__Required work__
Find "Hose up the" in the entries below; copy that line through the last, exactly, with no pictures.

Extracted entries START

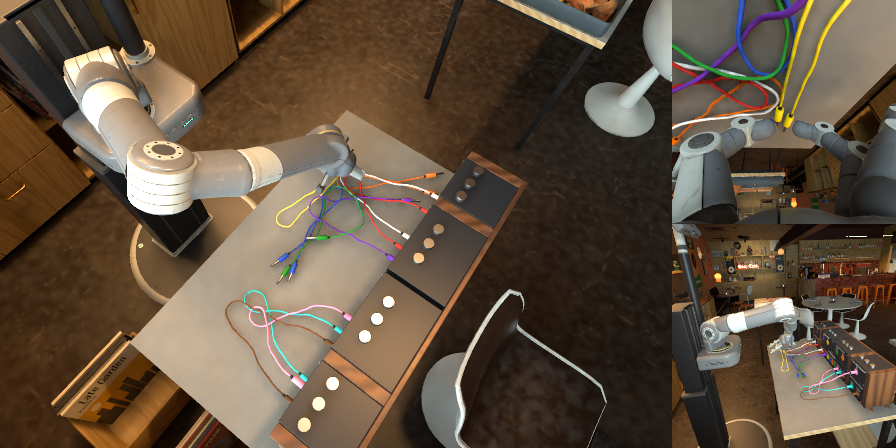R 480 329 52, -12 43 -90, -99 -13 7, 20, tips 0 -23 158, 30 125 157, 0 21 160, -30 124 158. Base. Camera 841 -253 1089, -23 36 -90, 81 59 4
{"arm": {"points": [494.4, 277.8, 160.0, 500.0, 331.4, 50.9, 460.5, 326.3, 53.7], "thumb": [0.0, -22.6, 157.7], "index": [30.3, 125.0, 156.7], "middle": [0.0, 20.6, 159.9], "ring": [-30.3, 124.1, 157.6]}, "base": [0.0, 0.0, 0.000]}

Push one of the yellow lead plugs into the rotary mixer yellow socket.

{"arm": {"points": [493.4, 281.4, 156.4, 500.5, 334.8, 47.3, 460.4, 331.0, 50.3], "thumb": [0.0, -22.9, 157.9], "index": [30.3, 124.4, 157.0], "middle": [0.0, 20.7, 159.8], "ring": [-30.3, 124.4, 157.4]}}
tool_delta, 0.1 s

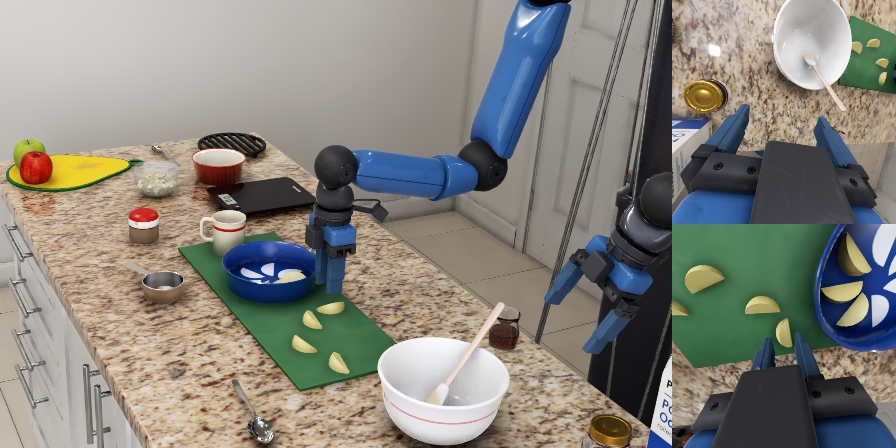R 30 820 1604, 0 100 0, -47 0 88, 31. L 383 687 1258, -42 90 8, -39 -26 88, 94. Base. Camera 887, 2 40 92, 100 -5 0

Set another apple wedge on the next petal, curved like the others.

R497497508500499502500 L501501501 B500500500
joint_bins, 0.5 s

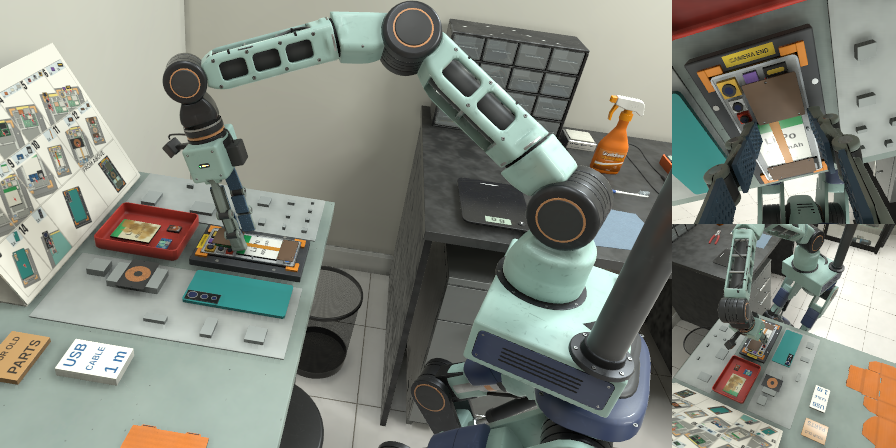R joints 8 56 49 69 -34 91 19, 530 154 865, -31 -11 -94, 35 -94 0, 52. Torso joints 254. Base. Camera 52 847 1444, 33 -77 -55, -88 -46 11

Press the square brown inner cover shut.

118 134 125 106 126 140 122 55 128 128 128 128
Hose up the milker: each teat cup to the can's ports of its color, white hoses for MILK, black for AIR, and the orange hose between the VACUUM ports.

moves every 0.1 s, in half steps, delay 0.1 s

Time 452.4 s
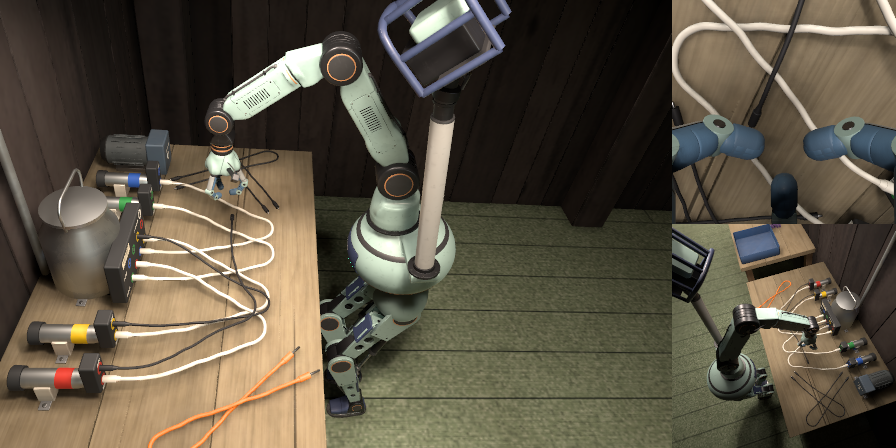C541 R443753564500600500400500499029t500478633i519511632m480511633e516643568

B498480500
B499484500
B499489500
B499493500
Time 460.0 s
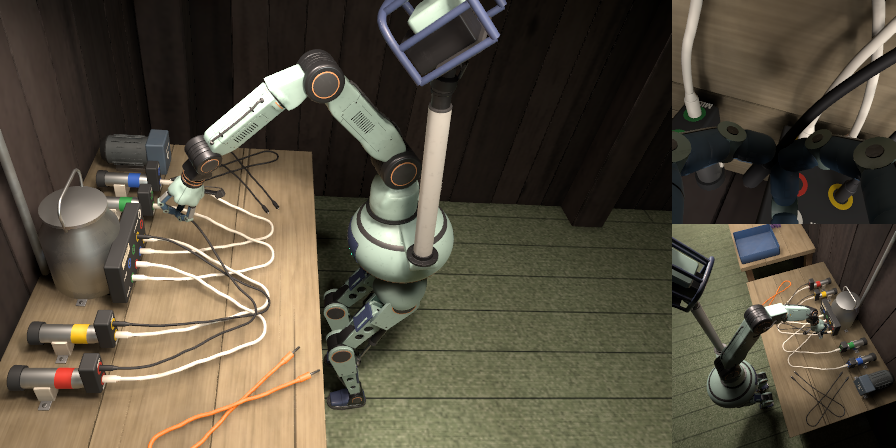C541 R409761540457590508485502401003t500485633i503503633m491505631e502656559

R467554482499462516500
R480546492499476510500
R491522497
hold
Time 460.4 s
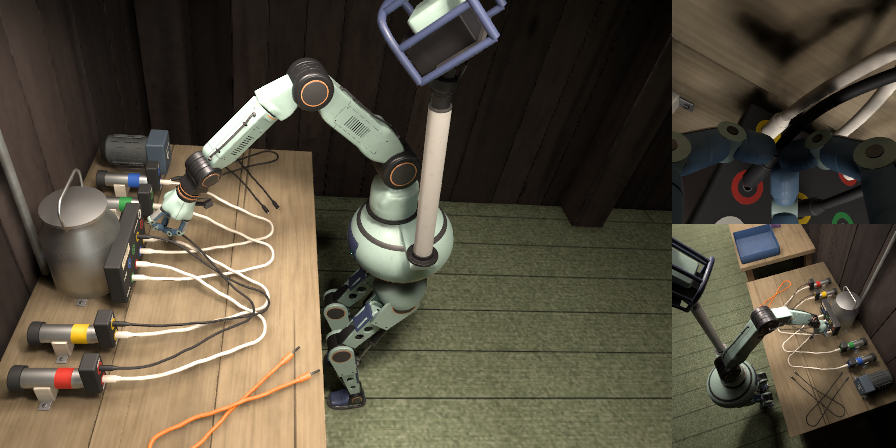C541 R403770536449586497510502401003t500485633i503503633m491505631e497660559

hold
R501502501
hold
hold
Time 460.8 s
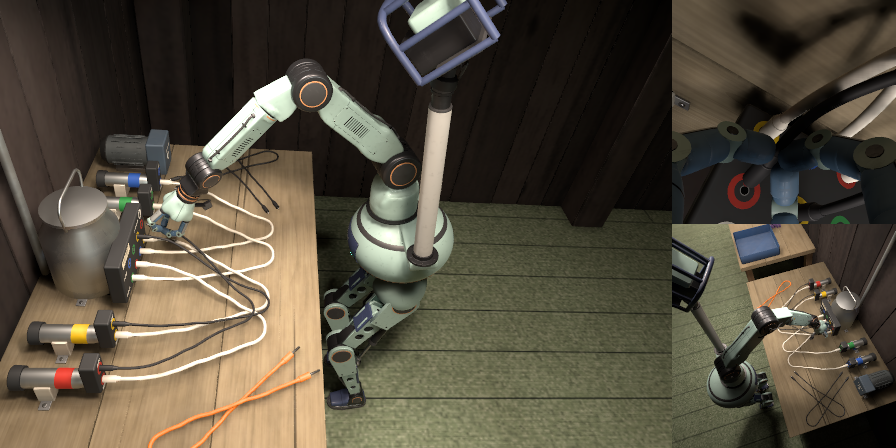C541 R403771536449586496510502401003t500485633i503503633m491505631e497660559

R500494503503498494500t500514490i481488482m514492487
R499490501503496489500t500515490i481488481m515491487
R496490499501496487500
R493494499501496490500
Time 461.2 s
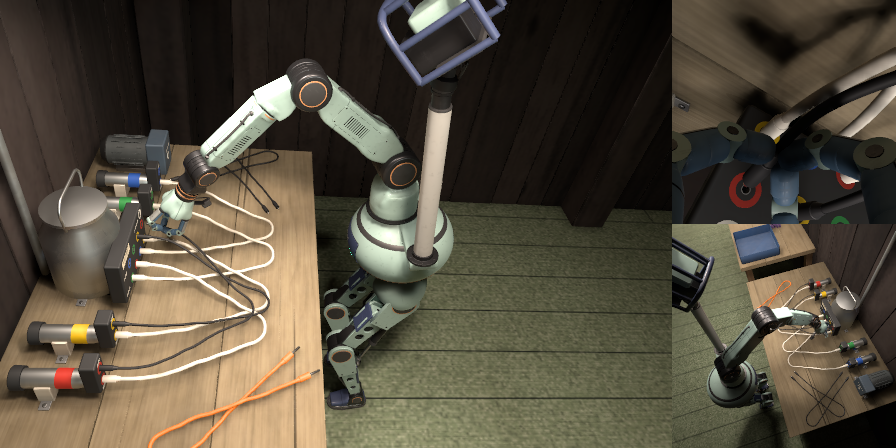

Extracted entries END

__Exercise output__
Hose up the milker: each teat cup to the can's ports of its color, white hoses for MILK, black for AIR, and the orange hose between the VACUUM ports.

moves every 0.1 s, in half steps, delay 0.1 s

Time 452.4 s
C541 R443753564500600500400500499029t500478633i519511632m480511633e516643568

B498480500
B499484500
B499489500
B499493500
Time 460.0 s
C541 R409761540457590508485502401003t500485633i503503633m491505631e502656559

R467554482499462516500
R480546492499476510500
R491522497
hold
Time 460.4 s
C541 R403770536449586497510502401003t500485633i503503633m491505631e497660559

hold
R501502501
hold
hold
Time 460.8 s
C541 R403771536449586496510502401003t500485633i503503633m491505631e497660559

R500494503503498494500t500514490i481488482m514492487
R499490501503496489500t500515490i481488481m515491487
R496490499501496487500
R493494499501496490500
Time 461.2 s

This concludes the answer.